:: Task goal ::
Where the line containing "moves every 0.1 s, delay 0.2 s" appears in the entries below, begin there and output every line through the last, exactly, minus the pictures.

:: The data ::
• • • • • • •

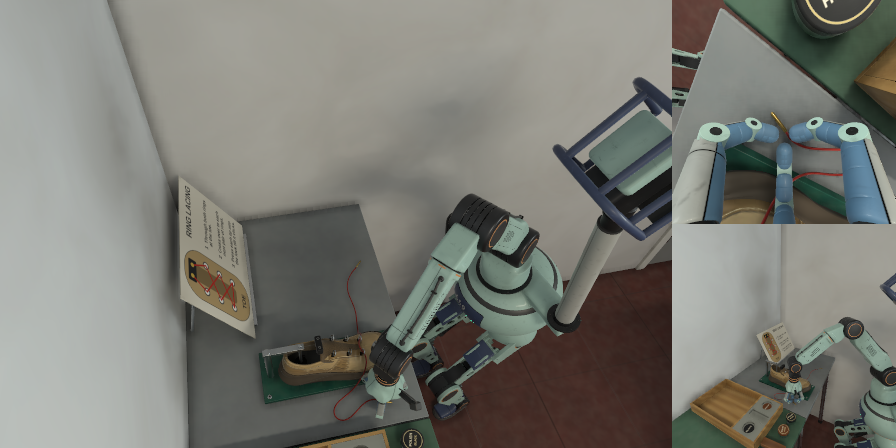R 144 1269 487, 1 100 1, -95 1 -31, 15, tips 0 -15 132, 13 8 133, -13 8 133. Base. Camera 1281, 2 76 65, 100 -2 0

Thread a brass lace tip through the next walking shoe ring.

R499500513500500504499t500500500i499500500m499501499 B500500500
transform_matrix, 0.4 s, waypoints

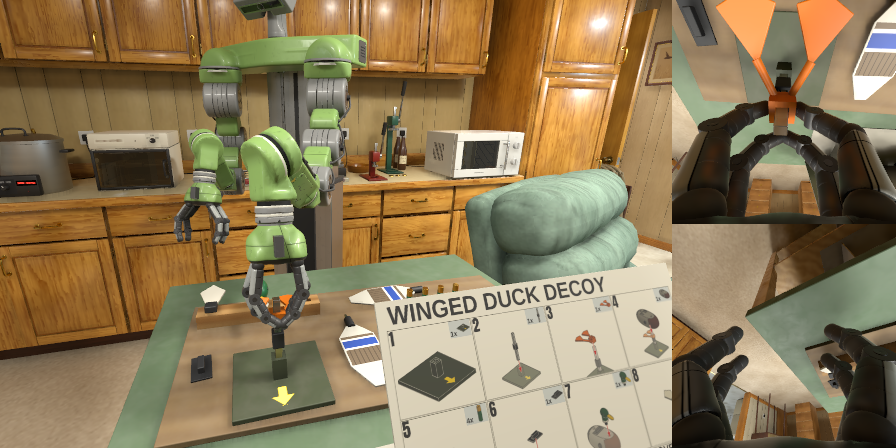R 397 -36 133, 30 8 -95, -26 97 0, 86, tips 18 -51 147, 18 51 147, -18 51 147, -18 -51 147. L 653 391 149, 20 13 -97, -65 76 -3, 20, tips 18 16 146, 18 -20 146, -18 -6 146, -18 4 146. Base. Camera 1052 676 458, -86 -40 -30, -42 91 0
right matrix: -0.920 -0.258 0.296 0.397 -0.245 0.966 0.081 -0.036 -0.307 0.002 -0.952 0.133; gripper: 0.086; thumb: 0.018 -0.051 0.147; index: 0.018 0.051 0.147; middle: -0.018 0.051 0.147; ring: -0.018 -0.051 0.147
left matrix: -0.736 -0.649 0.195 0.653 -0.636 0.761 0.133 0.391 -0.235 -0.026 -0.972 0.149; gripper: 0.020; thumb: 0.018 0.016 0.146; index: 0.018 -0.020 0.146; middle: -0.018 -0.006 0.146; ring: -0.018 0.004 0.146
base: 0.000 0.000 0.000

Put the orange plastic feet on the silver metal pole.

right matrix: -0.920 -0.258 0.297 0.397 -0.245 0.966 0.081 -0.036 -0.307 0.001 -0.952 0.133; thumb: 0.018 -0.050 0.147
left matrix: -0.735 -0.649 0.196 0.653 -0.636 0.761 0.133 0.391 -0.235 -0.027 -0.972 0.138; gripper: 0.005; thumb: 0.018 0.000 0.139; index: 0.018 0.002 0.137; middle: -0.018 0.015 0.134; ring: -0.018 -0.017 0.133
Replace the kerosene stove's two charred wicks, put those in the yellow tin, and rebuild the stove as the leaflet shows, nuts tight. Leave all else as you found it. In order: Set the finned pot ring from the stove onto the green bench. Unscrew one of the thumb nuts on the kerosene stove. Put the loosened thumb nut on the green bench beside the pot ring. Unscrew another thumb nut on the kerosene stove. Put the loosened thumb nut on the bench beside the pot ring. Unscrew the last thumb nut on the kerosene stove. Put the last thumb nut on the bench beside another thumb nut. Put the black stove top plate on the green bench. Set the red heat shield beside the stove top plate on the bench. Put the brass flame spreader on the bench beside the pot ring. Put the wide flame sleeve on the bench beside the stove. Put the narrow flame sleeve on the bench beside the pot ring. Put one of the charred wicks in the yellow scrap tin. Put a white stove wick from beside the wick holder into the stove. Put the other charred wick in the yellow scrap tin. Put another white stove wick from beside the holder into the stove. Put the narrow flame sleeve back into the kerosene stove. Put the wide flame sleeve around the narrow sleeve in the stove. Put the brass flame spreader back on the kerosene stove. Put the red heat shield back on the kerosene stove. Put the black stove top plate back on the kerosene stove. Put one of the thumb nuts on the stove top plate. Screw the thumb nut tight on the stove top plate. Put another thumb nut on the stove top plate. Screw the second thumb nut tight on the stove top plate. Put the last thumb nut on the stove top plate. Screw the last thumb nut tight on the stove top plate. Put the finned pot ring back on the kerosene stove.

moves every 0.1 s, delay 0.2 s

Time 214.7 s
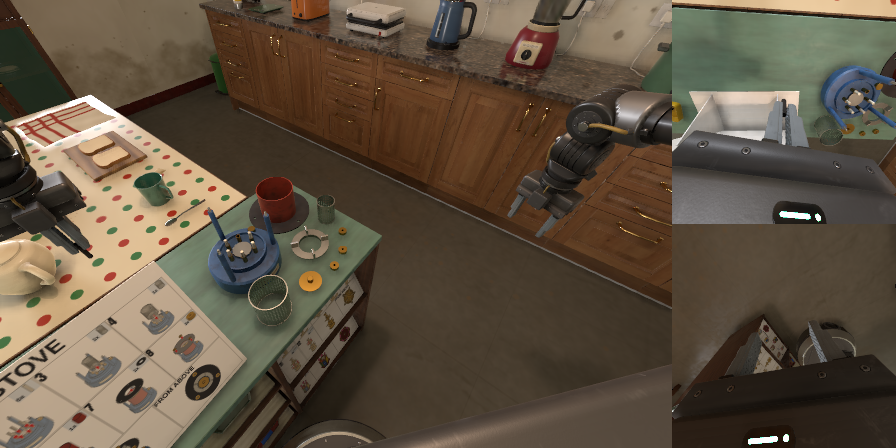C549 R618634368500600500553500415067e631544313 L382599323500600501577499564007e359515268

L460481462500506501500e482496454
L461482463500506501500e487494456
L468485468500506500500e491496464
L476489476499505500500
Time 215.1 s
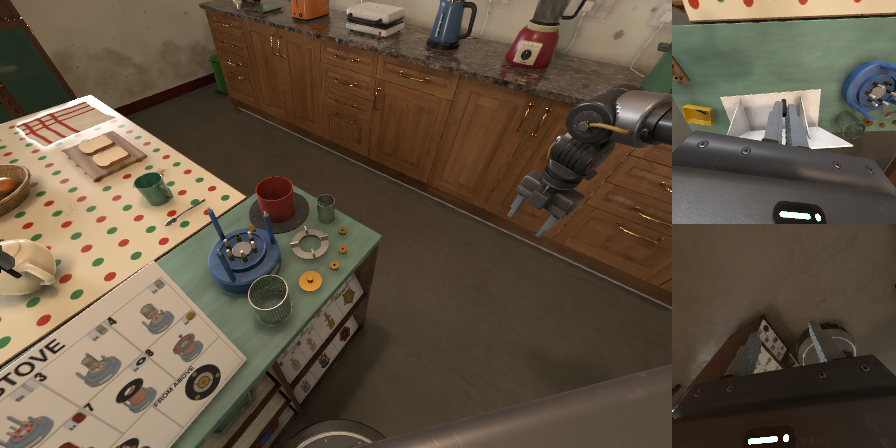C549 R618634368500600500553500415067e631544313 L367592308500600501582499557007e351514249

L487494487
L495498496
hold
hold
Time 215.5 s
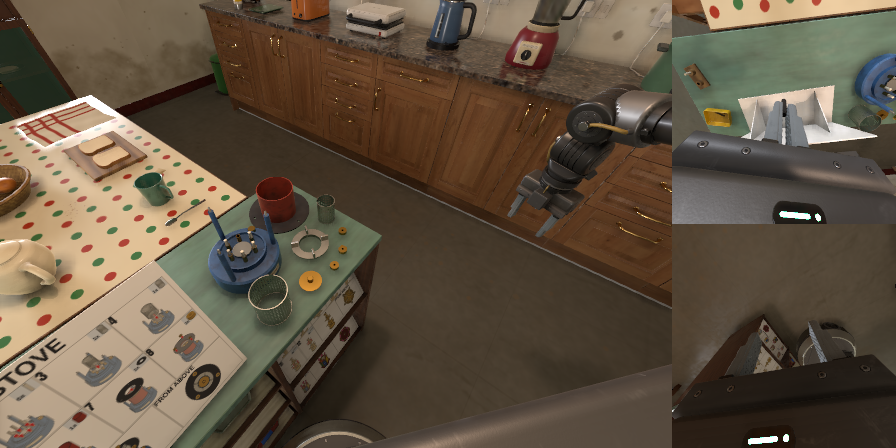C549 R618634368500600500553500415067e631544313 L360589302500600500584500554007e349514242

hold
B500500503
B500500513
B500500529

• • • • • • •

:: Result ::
moves every 0.1 s, delay 0.2 s

Time 214.7 s
C549 R618634368500600500553500415067e631544313 L382599323500600501577499564007e359515268

L460481462500506501500e482496454
L461482463500506501500e487494456
L468485468500506500500e491496464
L476489476499505500500
Time 215.1 s
C549 R618634368500600500553500415067e631544313 L367592308500600501582499557007e351514249

L487494487
L495498496
hold
hold
Time 215.5 s
C549 R618634368500600500553500415067e631544313 L360589302500600500584500554007e349514242

hold
B500500503
B500500513
B500500529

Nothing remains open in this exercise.